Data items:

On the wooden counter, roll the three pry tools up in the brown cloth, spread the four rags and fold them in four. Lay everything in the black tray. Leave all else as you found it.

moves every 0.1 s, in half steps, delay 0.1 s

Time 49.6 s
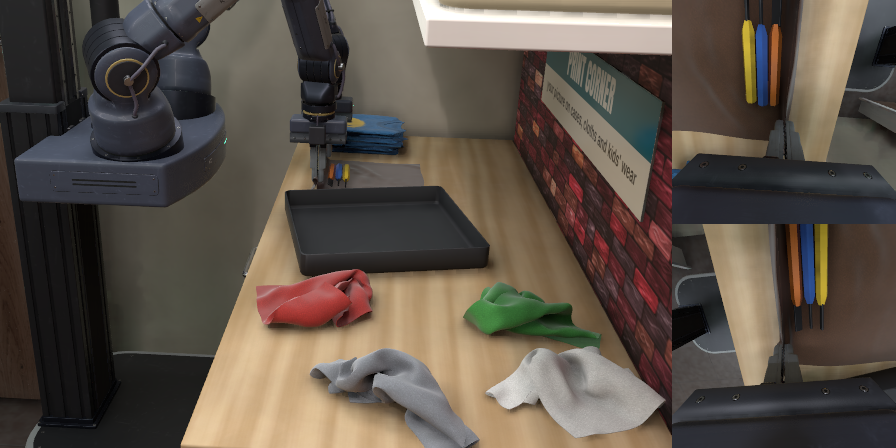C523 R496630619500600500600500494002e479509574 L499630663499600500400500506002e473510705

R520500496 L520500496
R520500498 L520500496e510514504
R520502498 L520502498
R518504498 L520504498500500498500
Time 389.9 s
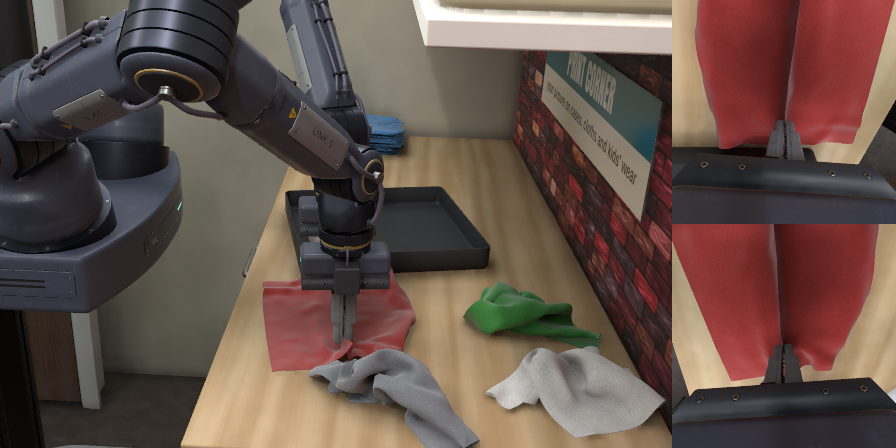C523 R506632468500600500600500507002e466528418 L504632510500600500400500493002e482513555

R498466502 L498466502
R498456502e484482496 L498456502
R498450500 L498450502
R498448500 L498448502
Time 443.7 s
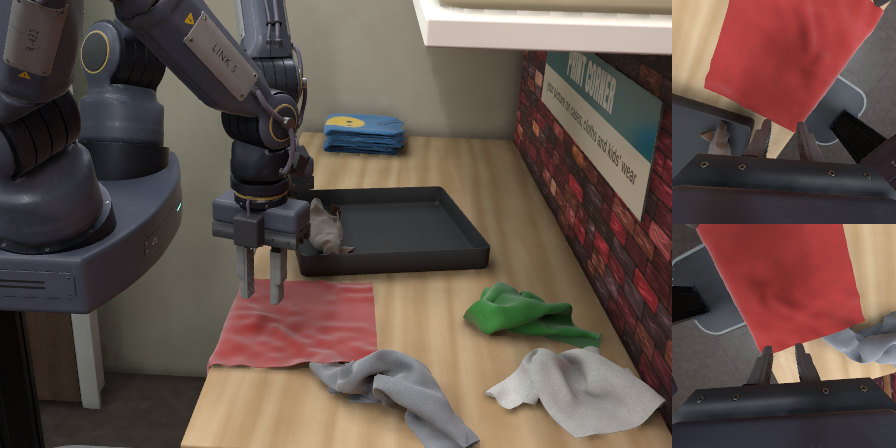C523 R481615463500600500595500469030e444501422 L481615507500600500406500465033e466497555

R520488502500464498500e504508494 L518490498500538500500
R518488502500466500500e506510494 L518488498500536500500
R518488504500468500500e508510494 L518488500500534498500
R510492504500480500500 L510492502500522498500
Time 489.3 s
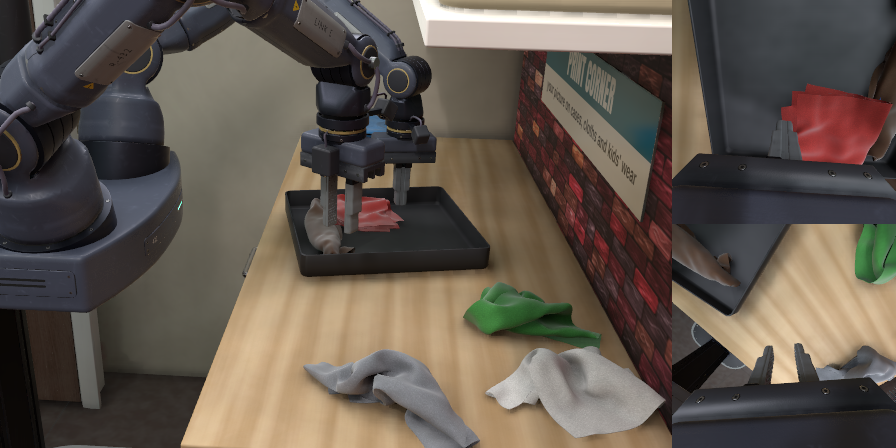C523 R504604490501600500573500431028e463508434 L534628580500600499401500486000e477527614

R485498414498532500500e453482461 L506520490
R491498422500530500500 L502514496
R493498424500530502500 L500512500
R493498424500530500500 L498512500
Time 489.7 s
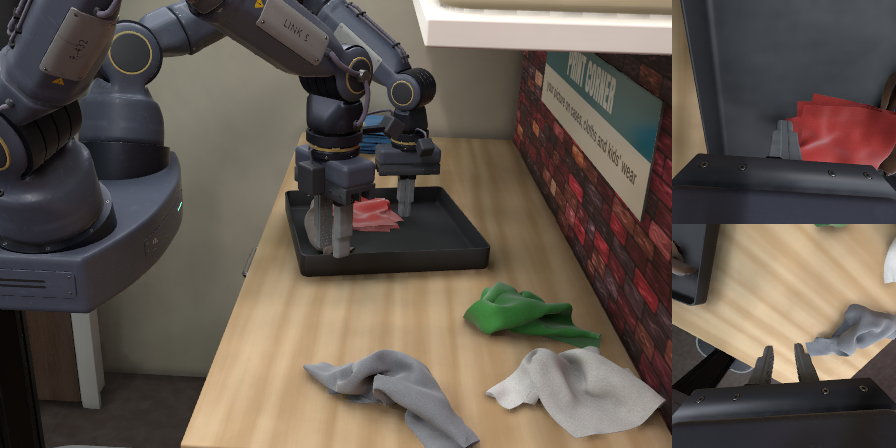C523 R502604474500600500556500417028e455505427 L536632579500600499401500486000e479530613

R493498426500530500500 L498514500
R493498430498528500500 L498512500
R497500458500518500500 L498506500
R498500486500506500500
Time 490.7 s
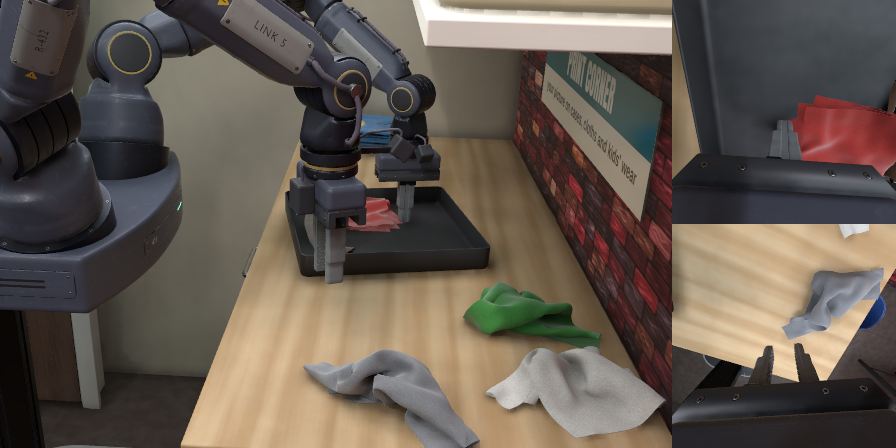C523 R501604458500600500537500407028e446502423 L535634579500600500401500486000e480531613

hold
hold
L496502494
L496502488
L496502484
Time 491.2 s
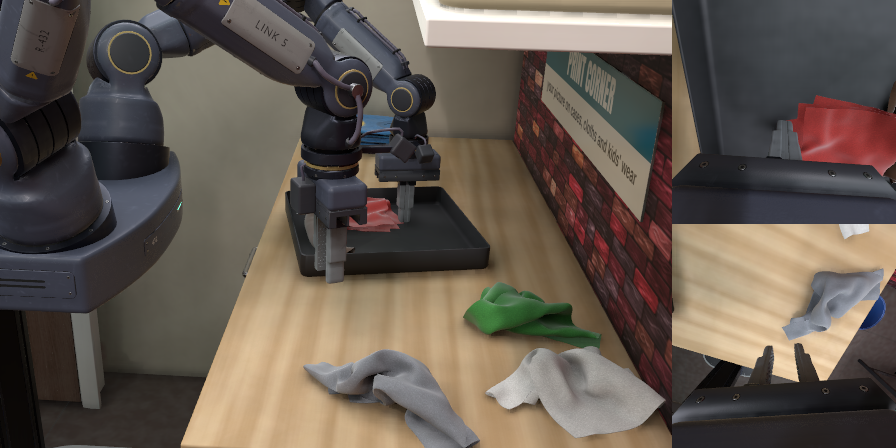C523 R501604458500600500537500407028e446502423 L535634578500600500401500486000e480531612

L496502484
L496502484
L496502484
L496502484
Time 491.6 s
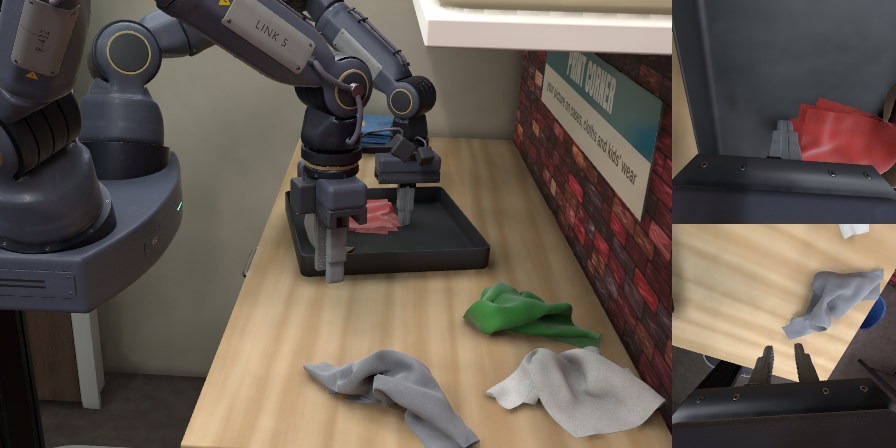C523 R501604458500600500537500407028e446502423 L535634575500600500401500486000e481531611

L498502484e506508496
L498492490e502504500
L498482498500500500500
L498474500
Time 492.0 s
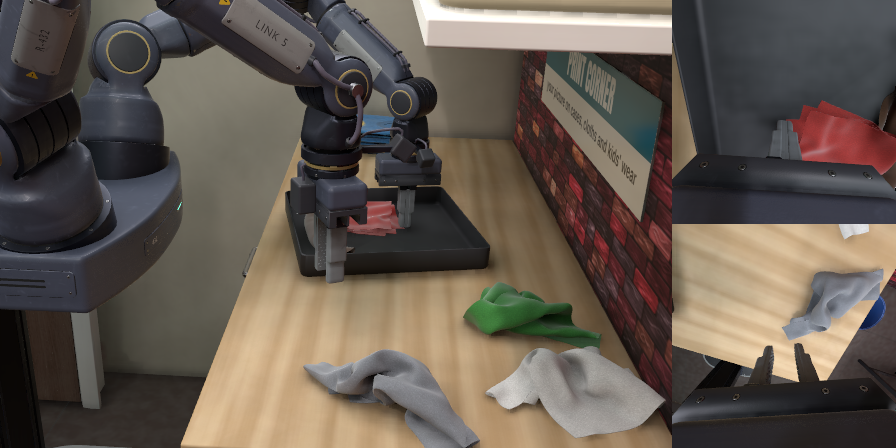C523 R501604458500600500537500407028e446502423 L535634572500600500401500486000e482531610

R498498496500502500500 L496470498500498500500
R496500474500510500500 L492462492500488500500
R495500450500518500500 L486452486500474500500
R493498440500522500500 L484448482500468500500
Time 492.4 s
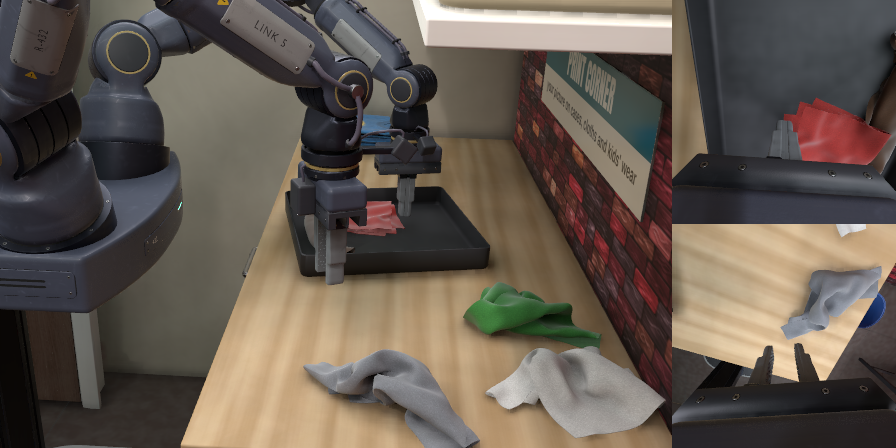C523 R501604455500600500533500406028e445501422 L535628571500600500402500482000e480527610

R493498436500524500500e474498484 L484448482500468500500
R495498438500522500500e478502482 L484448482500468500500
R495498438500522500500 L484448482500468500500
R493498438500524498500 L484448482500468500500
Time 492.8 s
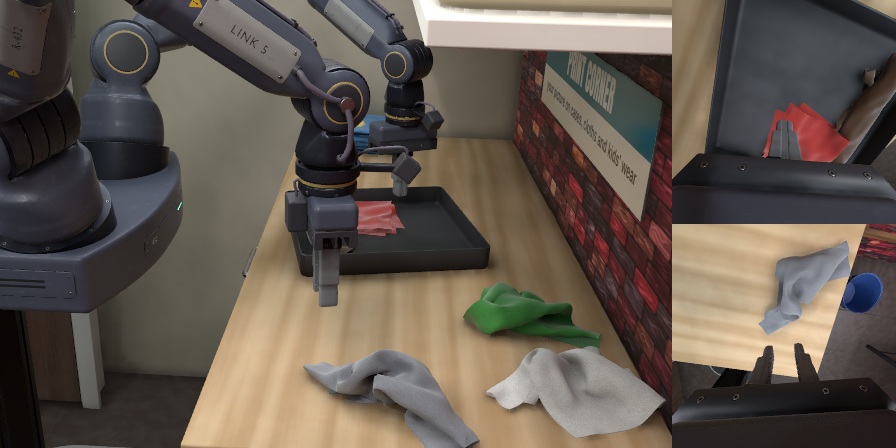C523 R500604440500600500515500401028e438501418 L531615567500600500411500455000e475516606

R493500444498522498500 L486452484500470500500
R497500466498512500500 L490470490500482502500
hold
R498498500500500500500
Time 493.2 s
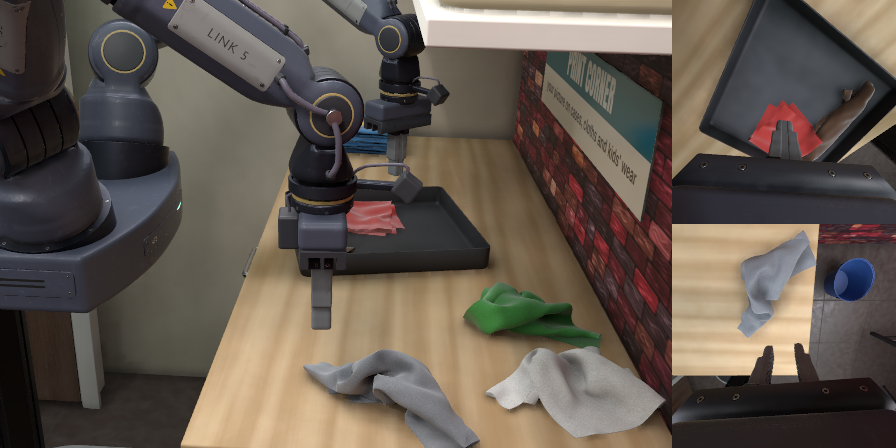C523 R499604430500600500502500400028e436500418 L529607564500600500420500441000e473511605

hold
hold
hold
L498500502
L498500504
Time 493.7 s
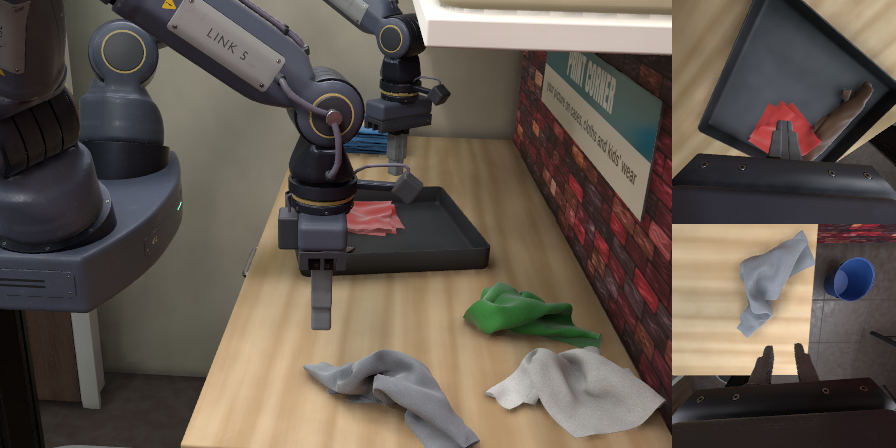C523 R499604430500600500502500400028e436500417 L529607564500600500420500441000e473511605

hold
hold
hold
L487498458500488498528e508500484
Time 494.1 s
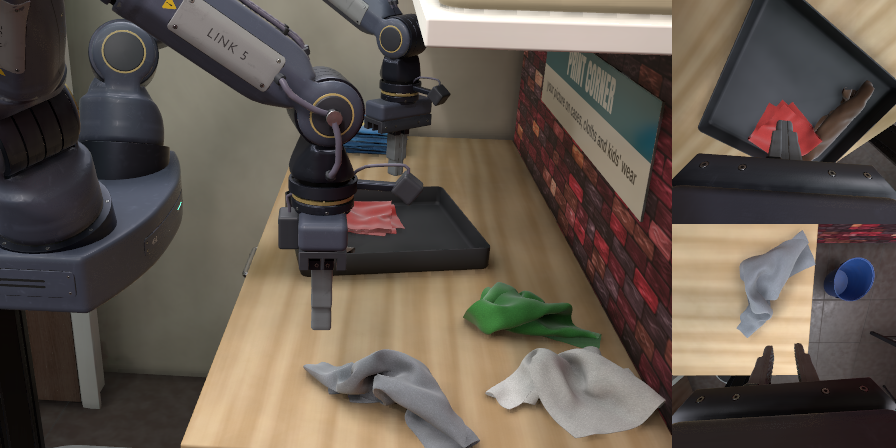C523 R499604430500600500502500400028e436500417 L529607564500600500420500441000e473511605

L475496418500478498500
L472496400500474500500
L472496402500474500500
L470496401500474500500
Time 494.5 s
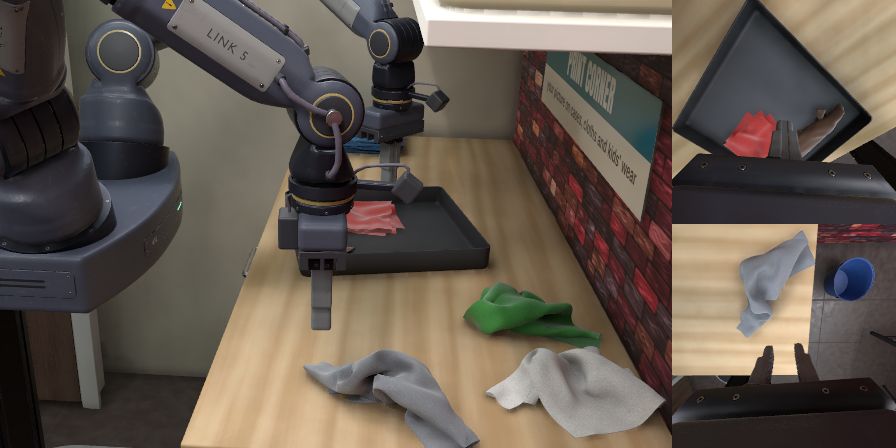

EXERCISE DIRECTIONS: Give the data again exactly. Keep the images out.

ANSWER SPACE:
On the wooden counter, roll the three pry tools up in the brown cloth, spread the four rags and fold them in four. Lay everything in the black tray. Leave all else as you found it.

moves every 0.1 s, in half steps, delay 0.1 s

Time 49.6 s
C523 R496630619500600500600500494002e479509574 L499630663499600500400500506002e473510705

R520500496 L520500496
R520500498 L520500496e510514504
R520502498 L520502498
R518504498 L520504498500500498500
Time 389.9 s
C523 R506632468500600500600500507002e466528418 L504632510500600500400500493002e482513555

R498466502 L498466502
R498456502e484482496 L498456502
R498450500 L498450502
R498448500 L498448502
Time 443.7 s
C523 R481615463500600500595500469030e444501422 L481615507500600500406500465033e466497555

R520488502500464498500e504508494 L518490498500538500500
R518488502500466500500e506510494 L518488498500536500500
R518488504500468500500e508510494 L518488500500534498500
R510492504500480500500 L510492502500522498500
Time 489.3 s
C523 R504604490501600500573500431028e463508434 L534628580500600499401500486000e477527614

R485498414498532500500e453482461 L506520490
R491498422500530500500 L502514496
R493498424500530502500 L500512500
R493498424500530500500 L498512500
Time 489.7 s
C523 R502604474500600500556500417028e455505427 L536632579500600499401500486000e479530613

R493498426500530500500 L498514500
R493498430498528500500 L498512500
R497500458500518500500 L498506500
R498500486500506500500
Time 490.7 s
C523 R501604458500600500537500407028e446502423 L535634579500600500401500486000e480531613

hold
hold
L496502494
L496502488
L496502484
Time 491.2 s
C523 R501604458500600500537500407028e446502423 L535634578500600500401500486000e480531612

L496502484
L496502484
L496502484
L496502484
Time 491.6 s
C523 R501604458500600500537500407028e446502423 L535634575500600500401500486000e481531611

L498502484e506508496
L498492490e502504500
L498482498500500500500
L498474500
Time 492.0 s
C523 R501604458500600500537500407028e446502423 L535634572500600500401500486000e482531610

R498498496500502500500 L496470498500498500500
R496500474500510500500 L492462492500488500500
R495500450500518500500 L486452486500474500500
R493498440500522500500 L484448482500468500500
Time 492.4 s
C523 R501604455500600500533500406028e445501422 L535628571500600500402500482000e480527610

R493498436500524500500e474498484 L484448482500468500500
R495498438500522500500e478502482 L484448482500468500500
R495498438500522500500 L484448482500468500500
R493498438500524498500 L484448482500468500500
Time 492.8 s
C523 R500604440500600500515500401028e438501418 L531615567500600500411500455000e475516606

R493500444498522498500 L486452484500470500500
R497500466498512500500 L490470490500482502500
hold
R498498500500500500500
Time 493.2 s
C523 R499604430500600500502500400028e436500418 L529607564500600500420500441000e473511605

hold
hold
hold
L498500502
L498500504
Time 493.7 s
C523 R499604430500600500502500400028e436500417 L529607564500600500420500441000e473511605

hold
hold
hold
L487498458500488498528e508500484
Time 494.1 s
C523 R499604430500600500502500400028e436500417 L529607564500600500420500441000e473511605

L475496418500478498500
L472496400500474500500
L472496402500474500500
L470496401500474500500
Time 494.5 s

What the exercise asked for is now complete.